Comma-Free Design For Dna Words

In the January 2003 issue of Communications, a data-storing scheme that uses the DNA bases Adenine, Cytosine, Guanine, and Thymine (A, C, G, T) was demonstrated for several bacterial genomes [6]. To render this method practical and scalable, its data-coding procedure requires a more sophisticated design: first, sentinel sequences (DNA sequences marking the beginning and end of introduced sequences that are not innate to the host genome) must uniquely flank the information-bearing sequences. Thus, sentinels should not appear in the data region, irrespective of its contents.

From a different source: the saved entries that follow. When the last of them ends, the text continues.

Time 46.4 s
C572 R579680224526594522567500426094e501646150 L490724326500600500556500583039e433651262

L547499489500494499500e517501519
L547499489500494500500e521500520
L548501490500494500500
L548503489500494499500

Multiple sentinels may be necessary as the amount of data increases because the DNA fragment length that can be safely embedded and maintained by current laboratory techniques is at most a few hundred base-pairs for each site. Second, artificial sequences for inscribing data require error-detecting mechanisms because DNA fragments retrieved from large genomes often contain errors like base substitutions and frame shifts. Since DNA sequences have no commas or spaces, frame synchronization, a property referred to as comma-freeness, is ideal for DNA code words [3].

Clearly, assigning all DNA-base triplets (4³=64 patterns from AAA to TTT) to some data characters (for example, ASCII), is not appropriate. For accurate information decoding, DNA words are designed as a comma-free, error-correcting code, thus they, their arbitrary concatenations and Watson-Crick complements (the opposite-directed strand in the DNA double helix) must be separated by a certain minimum distance.

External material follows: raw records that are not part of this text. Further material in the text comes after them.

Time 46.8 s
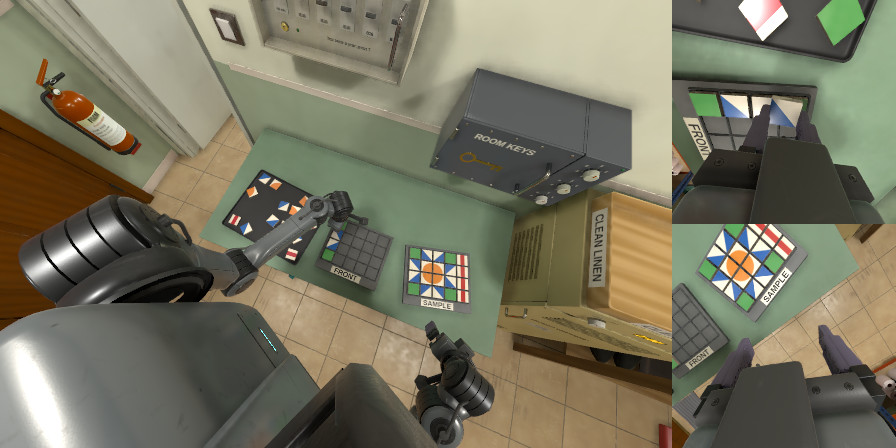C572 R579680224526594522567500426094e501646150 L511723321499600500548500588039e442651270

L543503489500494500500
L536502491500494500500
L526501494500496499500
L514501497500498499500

While no systematic construction has been developed for a binary comma-free, error-correcting code of large minimum distance, for the quaternary DNA sequences there exists a simple construction, the template method [2]. In it, sequences are designed as a product of one binary template, denoted T, and any traditional error-correcting code of minimum distance d (d: positive integer). The template T is chosen so that it induces at least d mismatches between itself and subsequent patterns:

T^R TT^R T^RT TT T^RT^R

Here T^R denotes the reverse of T and is introduced to consider mismatches against complementary sequences. The resulting quaternary code inherits the properties of both binary words: any word pair induces at least d mismatches without block shift because of the error-correcting code, and with block shift or reversal because of the chosen template.

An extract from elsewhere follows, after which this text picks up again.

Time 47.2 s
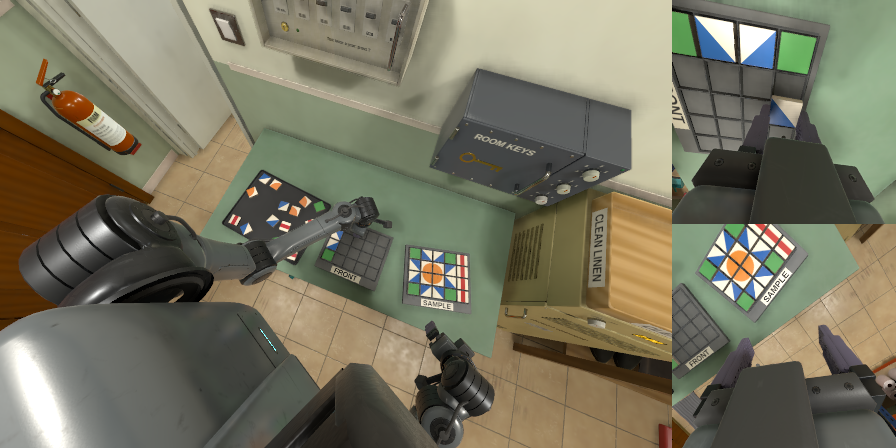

Consider the design of length-6 DNA code words. The template ‘110100’ induces at least two mismatches between itself and its concatenated patterns in all frames (see Figure 1). Its product with an error-correcting code of minimum distance 2 produces the DNA code words that keep this distance regardless of their concatenation (see Figure 2). A set of 32 length-6 words of minimum distance 2, constructed by adding one parity bit to all 5-bit patterns, produces 32 DNA code words—enough for the English alphabet.

The use of a fixed template yields additional biological advantages. A DNA molecule forms a double helix with its complementary strand with hydrogen bonds. Since the rate of this process (annealing) is governed by thermodynamics, the distribution of GC bases along the DNA strand determines the temperature at which annealing occurs (melting temperature) [5]. Therefore, when one template specifies the GC positions in all DNA code words, their melting temperatures become uniform, forcing uniform physical behavior on all code words in an experiment. The uniform GC arrangement also helps to distinguish information-bearing from genomic DNA.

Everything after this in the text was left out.